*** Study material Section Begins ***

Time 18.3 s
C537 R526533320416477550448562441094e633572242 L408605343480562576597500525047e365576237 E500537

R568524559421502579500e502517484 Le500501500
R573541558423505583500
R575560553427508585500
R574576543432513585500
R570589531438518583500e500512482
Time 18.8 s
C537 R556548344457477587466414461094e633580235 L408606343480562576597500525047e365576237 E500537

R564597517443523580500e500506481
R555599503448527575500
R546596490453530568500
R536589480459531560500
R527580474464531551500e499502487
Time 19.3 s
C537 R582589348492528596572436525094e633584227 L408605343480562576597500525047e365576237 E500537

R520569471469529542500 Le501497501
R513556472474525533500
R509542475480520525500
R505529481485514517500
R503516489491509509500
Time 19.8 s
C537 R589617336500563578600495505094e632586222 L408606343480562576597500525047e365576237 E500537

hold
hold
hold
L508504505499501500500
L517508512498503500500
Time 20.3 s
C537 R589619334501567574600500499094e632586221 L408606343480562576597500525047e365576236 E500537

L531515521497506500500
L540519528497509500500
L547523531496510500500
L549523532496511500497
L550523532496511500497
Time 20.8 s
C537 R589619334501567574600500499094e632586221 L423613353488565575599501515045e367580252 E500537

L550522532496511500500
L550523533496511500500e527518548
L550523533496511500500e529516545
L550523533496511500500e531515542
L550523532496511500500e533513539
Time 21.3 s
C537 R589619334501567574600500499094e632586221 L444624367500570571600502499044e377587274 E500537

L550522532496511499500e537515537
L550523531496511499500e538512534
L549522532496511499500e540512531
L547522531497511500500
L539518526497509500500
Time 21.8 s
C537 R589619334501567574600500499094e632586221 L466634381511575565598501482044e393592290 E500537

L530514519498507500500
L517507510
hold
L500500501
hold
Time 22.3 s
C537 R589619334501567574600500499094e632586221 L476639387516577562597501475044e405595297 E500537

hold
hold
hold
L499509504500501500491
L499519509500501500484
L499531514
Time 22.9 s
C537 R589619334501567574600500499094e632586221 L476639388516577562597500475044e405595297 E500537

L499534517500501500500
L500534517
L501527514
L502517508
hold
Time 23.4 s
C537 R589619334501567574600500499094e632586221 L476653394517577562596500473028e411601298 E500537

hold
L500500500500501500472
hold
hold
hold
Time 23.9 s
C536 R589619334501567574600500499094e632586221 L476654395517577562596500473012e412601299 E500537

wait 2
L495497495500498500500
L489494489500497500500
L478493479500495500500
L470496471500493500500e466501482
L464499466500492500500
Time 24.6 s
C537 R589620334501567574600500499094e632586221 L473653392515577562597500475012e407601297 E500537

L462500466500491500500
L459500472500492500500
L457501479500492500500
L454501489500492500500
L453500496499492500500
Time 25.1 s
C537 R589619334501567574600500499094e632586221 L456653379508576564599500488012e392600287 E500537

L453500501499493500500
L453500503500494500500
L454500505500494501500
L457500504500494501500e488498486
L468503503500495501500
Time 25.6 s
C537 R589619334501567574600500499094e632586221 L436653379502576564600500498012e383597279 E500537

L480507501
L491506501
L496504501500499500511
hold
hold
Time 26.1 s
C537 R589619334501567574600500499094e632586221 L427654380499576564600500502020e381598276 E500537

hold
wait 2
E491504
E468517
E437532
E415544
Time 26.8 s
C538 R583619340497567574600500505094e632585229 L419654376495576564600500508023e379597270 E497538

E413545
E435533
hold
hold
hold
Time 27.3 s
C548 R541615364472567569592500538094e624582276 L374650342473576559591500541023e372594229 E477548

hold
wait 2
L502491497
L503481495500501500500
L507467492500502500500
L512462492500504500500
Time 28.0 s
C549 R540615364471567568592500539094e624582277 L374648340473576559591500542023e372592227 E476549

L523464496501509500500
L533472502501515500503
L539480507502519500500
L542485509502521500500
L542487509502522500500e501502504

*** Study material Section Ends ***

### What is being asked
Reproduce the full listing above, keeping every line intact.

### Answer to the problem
Time 18.3 s
C537 R526533320416477550448562441094e633572242 L408605343480562576597500525047e365576237 E500537

R568524559421502579500e502517484 Le500501500
R573541558423505583500
R575560553427508585500
R574576543432513585500
R570589531438518583500e500512482
Time 18.8 s
C537 R556548344457477587466414461094e633580235 L408606343480562576597500525047e365576237 E500537

R564597517443523580500e500506481
R555599503448527575500
R546596490453530568500
R536589480459531560500
R527580474464531551500e499502487
Time 19.3 s
C537 R582589348492528596572436525094e633584227 L408605343480562576597500525047e365576237 E500537

R520569471469529542500 Le501497501
R513556472474525533500
R509542475480520525500
R505529481485514517500
R503516489491509509500
Time 19.8 s
C537 R589617336500563578600495505094e632586222 L408606343480562576597500525047e365576237 E500537

hold
hold
hold
L508504505499501500500
L517508512498503500500
Time 20.3 s
C537 R589619334501567574600500499094e632586221 L408606343480562576597500525047e365576236 E500537

L531515521497506500500
L540519528497509500500
L547523531496510500500
L549523532496511500497
L550523532496511500497
Time 20.8 s
C537 R589619334501567574600500499094e632586221 L423613353488565575599501515045e367580252 E500537

L550522532496511500500
L550523533496511500500e527518548
L550523533496511500500e529516545
L550523533496511500500e531515542
L550523532496511500500e533513539
Time 21.3 s
C537 R589619334501567574600500499094e632586221 L444624367500570571600502499044e377587274 E500537

L550522532496511499500e537515537
L550523531496511499500e538512534
L549522532496511499500e540512531
L547522531497511500500
L539518526497509500500
Time 21.8 s
C537 R589619334501567574600500499094e632586221 L466634381511575565598501482044e393592290 E500537

L530514519498507500500
L517507510
hold
L500500501
hold
Time 22.3 s
C537 R589619334501567574600500499094e632586221 L476639387516577562597501475044e405595297 E500537

hold
hold
hold
L499509504500501500491
L499519509500501500484
L499531514
Time 22.9 s
C537 R589619334501567574600500499094e632586221 L476639388516577562597500475044e405595297 E500537

L499534517500501500500
L500534517
L501527514
L502517508
hold
Time 23.4 s
C537 R589619334501567574600500499094e632586221 L476653394517577562596500473028e411601298 E500537

hold
L500500500500501500472
hold
hold
hold
Time 23.9 s
C536 R589619334501567574600500499094e632586221 L476654395517577562596500473012e412601299 E500537

wait 2
L495497495500498500500
L489494489500497500500
L478493479500495500500
L470496471500493500500e466501482
L464499466500492500500
Time 24.6 s
C537 R589620334501567574600500499094e632586221 L473653392515577562597500475012e407601297 E500537

L462500466500491500500
L459500472500492500500
L457501479500492500500
L454501489500492500500
L453500496499492500500
Time 25.1 s
C537 R589619334501567574600500499094e632586221 L456653379508576564599500488012e392600287 E500537

L453500501499493500500
L453500503500494500500
L454500505500494501500
L457500504500494501500e488498486
L468503503500495501500
Time 25.6 s
C537 R589619334501567574600500499094e632586221 L436653379502576564600500498012e383597279 E500537

L480507501
L491506501
L496504501500499500511
hold
hold
Time 26.1 s
C537 R589619334501567574600500499094e632586221 L427654380499576564600500502020e381598276 E500537

hold
wait 2
E491504
E468517
E437532
E415544
Time 26.8 s
C538 R583619340497567574600500505094e632585229 L419654376495576564600500508023e379597270 E497538

E413545
E435533
hold
hold
hold
Time 27.3 s
C548 R541615364472567569592500538094e624582276 L374650342473576559591500541023e372594229 E477548

hold
wait 2
L502491497
L503481495500501500500
L507467492500502500500
L512462492500504500500
Time 28.0 s
C549 R540615364471567568592500539094e624582277 L374648340473576559591500542023e372592227 E476549

L523464496501509500500
L533472502501515500503
L539480507502519500500
L542485509502521500500
L542487509502522500500e501502504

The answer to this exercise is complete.